El sábado nos levantamos y nos fuimos directo a la Alambra, una verdadera maravilla. Allí uno termina de cargarse de energía y, a pesar de que es inmensa y uno se la recorre a pie, no se siente la fatiga.
Después de la visita a ese lugar espectacular, recorrimos un rato la ciudad, comimos y otra vez a patear Granada buscando donde dormir que fuera un poco mas económico.
Por fin, coseguimos una posadita que, en un principio, pensamos era una posilga, pero no. Eran unas habitaciones de lo más bonitas y aseadas, en un edificio de esos típicos andaluces con sus ventanitas y balcones pequeñitos.
Alli descansamos un buen rato y luego nos fuimos de marcha. Entramos en un antro de lo más simpático y, luego, visitamos una disco de pura gente jovencita.
Realmente es impresionante ver el movimiento que tiene esa ciudad, sólo a partir de las 12 o una de la madrugada es que empiezan a abrir algunos sitios y a esa hora se ve el montón de gente caminando por las calles buscando bonchar.

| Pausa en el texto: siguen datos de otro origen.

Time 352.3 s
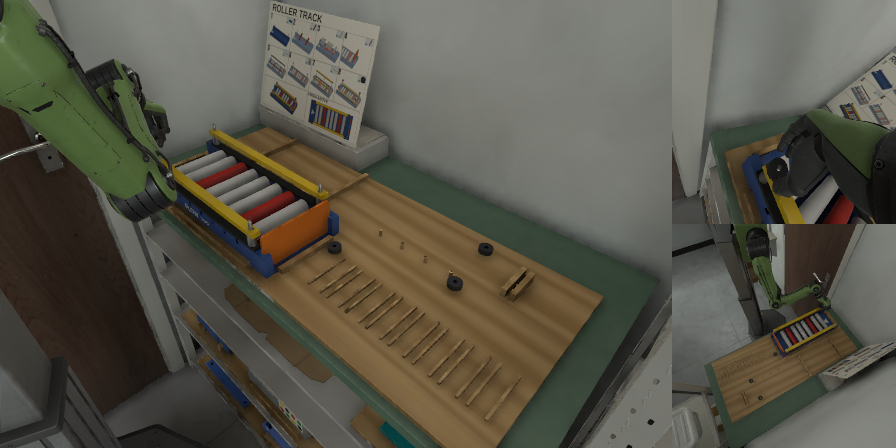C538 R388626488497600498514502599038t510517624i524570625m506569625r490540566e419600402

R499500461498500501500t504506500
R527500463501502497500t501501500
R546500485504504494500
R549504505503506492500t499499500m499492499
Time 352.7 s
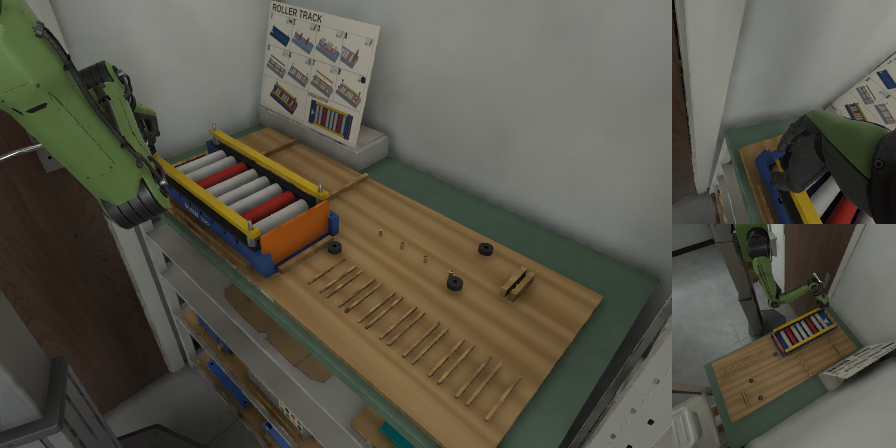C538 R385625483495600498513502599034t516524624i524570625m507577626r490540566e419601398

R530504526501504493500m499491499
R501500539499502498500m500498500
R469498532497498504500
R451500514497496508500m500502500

Sin peos de inseguridad, ni miedos y sin que nadie se meta con nadie. A la disco llegamos como a las 3 de la mañana y estaban apenas abriendo y la chica de la barra nos dijo que el sitio se llenaba a partir de las cuatro y media de la madrugada, ¿que tal?

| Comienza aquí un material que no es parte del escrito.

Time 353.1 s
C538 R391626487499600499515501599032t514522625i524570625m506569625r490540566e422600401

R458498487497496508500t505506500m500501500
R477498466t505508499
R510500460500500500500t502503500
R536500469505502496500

Y, efectivamente, así fue. Ya cuando los cuatro viejitos nos ibamos a dormir muertos de cansancio, la  discoteca se estaba poniendo a tope.
El domingo, nos levantamos a las 9 y media, desayunamos y arrancamos rumbo a Cordoba, a donde llegamos como a las dos de la tarde, comimos en una terraza bien bonita y sabrosa y luego nos fuimos a visitar la mezquita, otra de esas maravillas que uno no se cansa de ver en España. El recorrido duro como dos horas y media y luego, de allí fuimos a los callejones de mercancia típica y árabe.
Finalmente, despues de dar un último paseíto por las calles de Córdoba, agarramos el coche y de vuelta a Madrid, a donde llegamos a eso de las diez de la noche, dormimos y el lunes lo dedicamos a reponer fuerzas para continuar pateando estas calles ibéricas esta semana. El miércoles pensamos ir a Segovia y, si Dios quiere, el jueves vamos a Valencia, para el viernes ir hasta Barcelona. Ya los tendremos al tanto de cómo continúa nuestra aventurilla por estas tierras peninsulares.